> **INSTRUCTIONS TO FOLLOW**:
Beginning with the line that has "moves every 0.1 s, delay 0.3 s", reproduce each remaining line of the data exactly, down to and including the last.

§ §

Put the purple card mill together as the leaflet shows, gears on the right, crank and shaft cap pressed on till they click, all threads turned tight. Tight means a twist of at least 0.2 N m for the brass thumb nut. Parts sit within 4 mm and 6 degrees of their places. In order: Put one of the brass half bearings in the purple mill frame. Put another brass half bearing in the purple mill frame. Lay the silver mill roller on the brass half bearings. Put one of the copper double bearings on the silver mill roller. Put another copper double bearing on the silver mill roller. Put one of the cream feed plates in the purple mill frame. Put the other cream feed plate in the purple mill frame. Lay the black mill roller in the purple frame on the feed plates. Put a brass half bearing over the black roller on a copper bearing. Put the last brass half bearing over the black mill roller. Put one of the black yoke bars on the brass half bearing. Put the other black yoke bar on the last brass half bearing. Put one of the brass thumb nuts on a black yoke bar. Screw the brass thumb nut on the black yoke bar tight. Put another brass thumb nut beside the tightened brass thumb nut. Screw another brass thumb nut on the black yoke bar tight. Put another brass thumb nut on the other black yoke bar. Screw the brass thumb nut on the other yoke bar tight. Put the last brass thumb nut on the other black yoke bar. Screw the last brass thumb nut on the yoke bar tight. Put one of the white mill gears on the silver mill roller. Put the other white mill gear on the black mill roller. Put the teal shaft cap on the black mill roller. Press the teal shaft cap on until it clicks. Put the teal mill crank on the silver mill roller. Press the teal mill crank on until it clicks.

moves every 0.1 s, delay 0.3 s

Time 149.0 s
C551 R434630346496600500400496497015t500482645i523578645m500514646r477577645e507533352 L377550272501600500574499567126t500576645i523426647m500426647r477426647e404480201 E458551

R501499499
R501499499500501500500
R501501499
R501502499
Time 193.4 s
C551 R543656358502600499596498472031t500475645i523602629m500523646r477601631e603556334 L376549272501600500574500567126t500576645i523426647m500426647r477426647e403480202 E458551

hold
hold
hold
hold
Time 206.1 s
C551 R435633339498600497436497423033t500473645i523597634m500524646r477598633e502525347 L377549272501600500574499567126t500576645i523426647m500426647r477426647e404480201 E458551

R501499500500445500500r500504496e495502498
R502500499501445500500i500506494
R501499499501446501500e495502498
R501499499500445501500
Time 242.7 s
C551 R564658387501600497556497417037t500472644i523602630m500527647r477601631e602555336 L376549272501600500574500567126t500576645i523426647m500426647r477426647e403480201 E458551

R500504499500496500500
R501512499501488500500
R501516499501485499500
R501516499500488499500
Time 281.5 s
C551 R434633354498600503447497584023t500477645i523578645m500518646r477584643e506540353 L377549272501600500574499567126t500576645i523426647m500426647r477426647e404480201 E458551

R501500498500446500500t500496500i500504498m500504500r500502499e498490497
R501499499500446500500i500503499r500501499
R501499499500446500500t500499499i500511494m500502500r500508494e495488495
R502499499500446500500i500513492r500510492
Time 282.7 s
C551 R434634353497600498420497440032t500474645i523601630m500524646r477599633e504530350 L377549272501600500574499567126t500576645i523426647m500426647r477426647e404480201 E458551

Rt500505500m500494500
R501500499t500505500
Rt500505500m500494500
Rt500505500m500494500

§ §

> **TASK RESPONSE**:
moves every 0.1 s, delay 0.3 s

Time 149.0 s
C551 R434630346496600500400496497015t500482645i523578645m500514646r477577645e507533352 L377550272501600500574499567126t500576645i523426647m500426647r477426647e404480201 E458551

R501499499
R501499499500501500500
R501501499
R501502499
Time 193.4 s
C551 R543656358502600499596498472031t500475645i523602629m500523646r477601631e603556334 L376549272501600500574500567126t500576645i523426647m500426647r477426647e403480202 E458551

hold
hold
hold
hold
Time 206.1 s
C551 R435633339498600497436497423033t500473645i523597634m500524646r477598633e502525347 L377549272501600500574499567126t500576645i523426647m500426647r477426647e404480201 E458551

R501499500500445500500r500504496e495502498
R502500499501445500500i500506494
R501499499501446501500e495502498
R501499499500445501500
Time 242.7 s
C551 R564658387501600497556497417037t500472644i523602630m500527647r477601631e602555336 L376549272501600500574500567126t500576645i523426647m500426647r477426647e403480201 E458551

R500504499500496500500
R501512499501488500500
R501516499501485499500
R501516499500488499500
Time 281.5 s
C551 R434633354498600503447497584023t500477645i523578645m500518646r477584643e506540353 L377549272501600500574499567126t500576645i523426647m500426647r477426647e404480201 E458551

R501500498500446500500t500496500i500504498m500504500r500502499e498490497
R501499499500446500500i500503499r500501499
R501499499500446500500t500499499i500511494m500502500r500508494e495488495
R502499499500446500500i500513492r500510492
Time 282.7 s
C551 R434634353497600498420497440032t500474645i523601630m500524646r477599633e504530350 L377549272501600500574499567126t500576645i523426647m500426647r477426647e404480201 E458551

Rt500505500m500494500
R501500499t500505500
Rt500505500m500494500
Rt500505500m500494500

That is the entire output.